Imagery maternal, sebenarnya adalah salah satu pusat konstan dalam sejarah seni global. Dari dewi Mesir Isis yang menyusui Horus, hingga tradisi suku asli di Amerika Utara yang menghormati ibu seperti suku Navajo (Diné), hingga dewi kesuburan Aztec Coatlicue, gambar ibu selalu menjadi wadah untuk identitas budaya dan sejarah hidup. Dia adalah orang yang meneruskan cerita.
Lanskap seni San Diego sendiri mencerminkan garis keturunan ini. Para seniman dari wilayah kita, terutama perempuan, seniman imigran dan perbatasan, telah lama mengeksplorasi tema-tema keibuan, warisan budaya dan tenaga pengasuhan yang menopang komunitas.
Banyak dari karya ini ditempatkan dengan tenang di perpustakaan cabang, taman, dan bangunan sipil yang menggambarkan keluarga, komunitas, identitas, dan hubungan antargenerasi. Mereka mengingatkan kita bahwa perempuan, terutama ibu, selalu menjadi pusat kelanjutan budaya.
Seni dan pendanaan budaya adalah tanggung jawab kewargaan, dan seni publik adalah bagaimana kota-kota mengingat. Ini adalah bagaimana kita menghormati orang-orang yang membangunnya, bagaimana kita mengakui komunitas yang terpinggirkan, dan bagaimana kita membayangkan masa depan bersama.
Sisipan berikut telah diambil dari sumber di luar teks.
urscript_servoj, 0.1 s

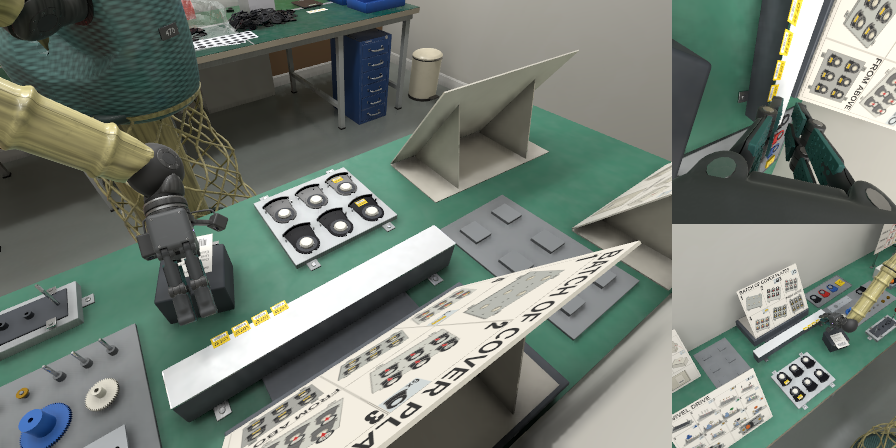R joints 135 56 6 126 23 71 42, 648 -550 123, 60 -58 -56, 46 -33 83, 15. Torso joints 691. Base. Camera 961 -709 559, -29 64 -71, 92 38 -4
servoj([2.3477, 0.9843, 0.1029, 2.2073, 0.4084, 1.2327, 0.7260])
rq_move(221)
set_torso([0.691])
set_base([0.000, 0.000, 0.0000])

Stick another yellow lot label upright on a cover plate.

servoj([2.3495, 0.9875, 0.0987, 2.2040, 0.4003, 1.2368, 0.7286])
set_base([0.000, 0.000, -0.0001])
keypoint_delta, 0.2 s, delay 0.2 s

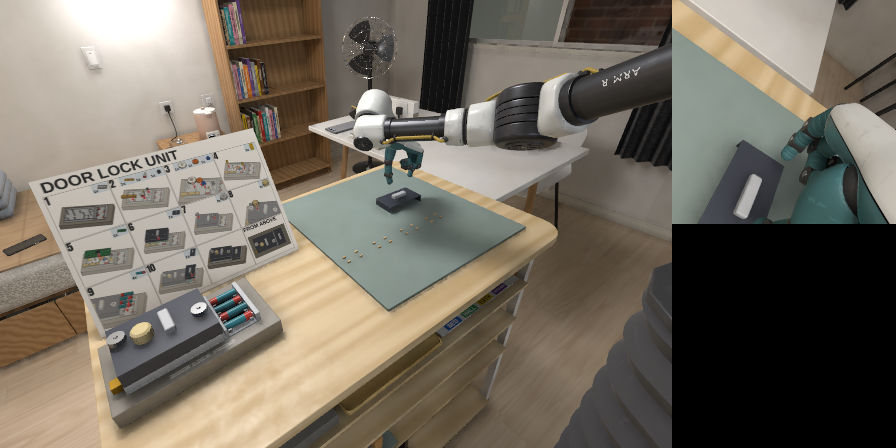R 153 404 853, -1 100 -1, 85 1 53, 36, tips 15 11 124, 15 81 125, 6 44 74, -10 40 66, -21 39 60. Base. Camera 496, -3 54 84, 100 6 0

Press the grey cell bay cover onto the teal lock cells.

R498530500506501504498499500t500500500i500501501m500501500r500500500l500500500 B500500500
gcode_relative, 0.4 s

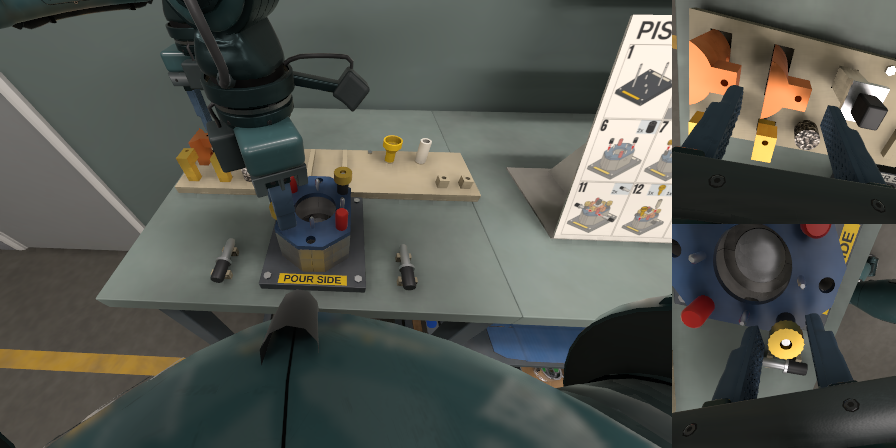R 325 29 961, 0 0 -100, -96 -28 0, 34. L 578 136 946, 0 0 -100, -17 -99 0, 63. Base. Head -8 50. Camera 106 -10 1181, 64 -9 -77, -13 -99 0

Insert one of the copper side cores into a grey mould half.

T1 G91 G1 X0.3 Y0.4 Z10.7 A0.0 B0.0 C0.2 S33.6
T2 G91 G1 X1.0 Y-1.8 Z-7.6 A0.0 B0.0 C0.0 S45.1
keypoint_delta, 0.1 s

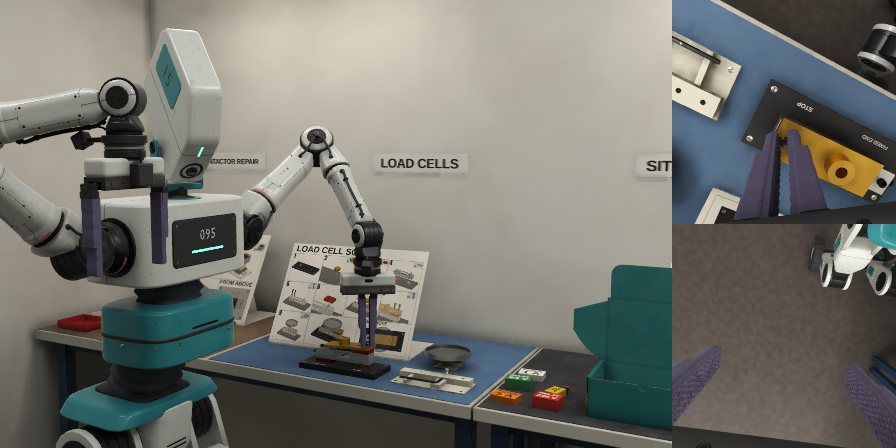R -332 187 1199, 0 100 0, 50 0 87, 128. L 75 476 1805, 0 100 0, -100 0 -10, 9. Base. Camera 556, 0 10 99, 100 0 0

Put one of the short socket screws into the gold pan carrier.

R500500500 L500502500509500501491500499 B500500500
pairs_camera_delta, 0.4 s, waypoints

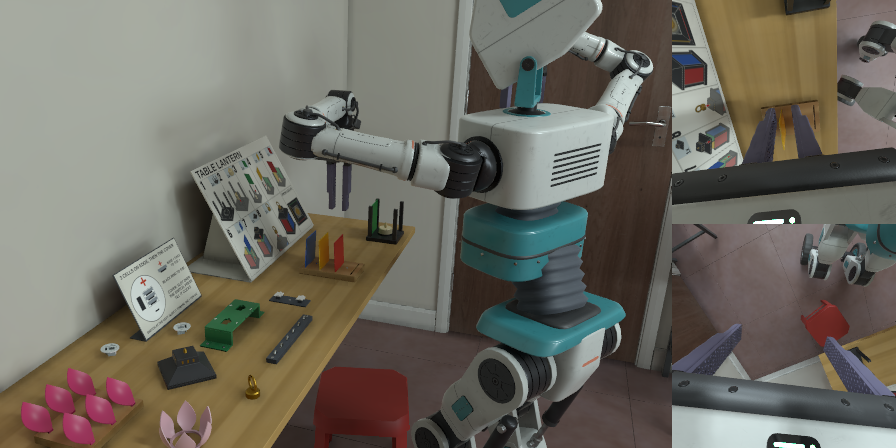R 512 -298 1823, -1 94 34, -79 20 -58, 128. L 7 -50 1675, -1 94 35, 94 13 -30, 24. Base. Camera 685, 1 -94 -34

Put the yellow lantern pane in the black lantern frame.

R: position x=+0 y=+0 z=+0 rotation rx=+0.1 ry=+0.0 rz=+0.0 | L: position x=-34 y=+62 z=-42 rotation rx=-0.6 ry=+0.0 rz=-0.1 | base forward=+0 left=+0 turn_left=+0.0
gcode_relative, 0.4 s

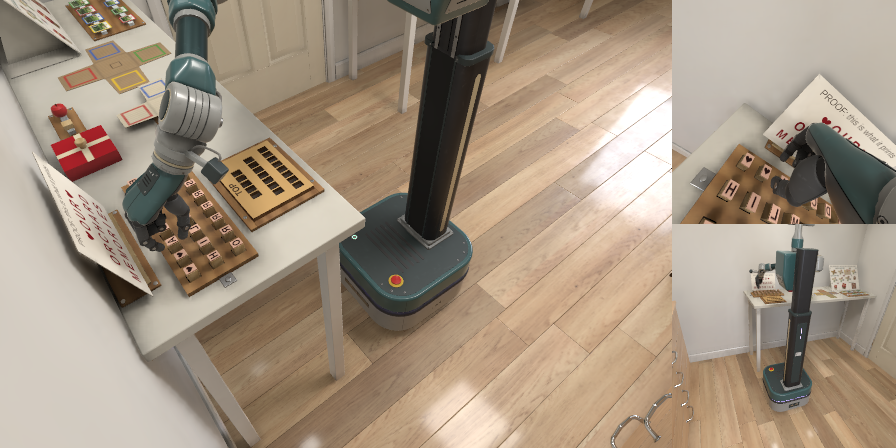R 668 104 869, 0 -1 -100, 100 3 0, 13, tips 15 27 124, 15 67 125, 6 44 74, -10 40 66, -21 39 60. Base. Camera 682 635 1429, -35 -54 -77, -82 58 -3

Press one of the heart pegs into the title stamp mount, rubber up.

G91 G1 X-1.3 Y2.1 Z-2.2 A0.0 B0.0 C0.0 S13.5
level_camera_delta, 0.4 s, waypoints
Mother’s Day menawarkan sebuah titik kontra, itu adalah pengingat bahwa pengasuhan, kreativitas, dan ingatan budaya tidak dapat dipisahkan. The maternal bukanlah hiasan, itu adalah dasar. Seni adalah salah satu sistem publik yang mengakui dan meningkatkan kebenaran itu.
Di kota perbatasan seperti San Diego dan Tijuana, di mana identitas merupakan lapisan, berpori, dan kompleks, seni berfungsi sebagai jaringan penyambung, seperti gambar-gambar maternal yang menjaga keluarga dan sejarah bersama.
Pada Hari Ibu/Día de las Madres ini, saat kita menghormati wanita yang merawat kita, biologis, simbolis, atau yang dipilih, kita juga harus menghormati infrastruktur budaya yang menyimpan cerita mereka. Koleksi Seni Sipil kota ini sudah mengandung benih pengakuan ini. Yang dibutuhkan sekarang adalah investasi yang bermakna, bukan penelantaran.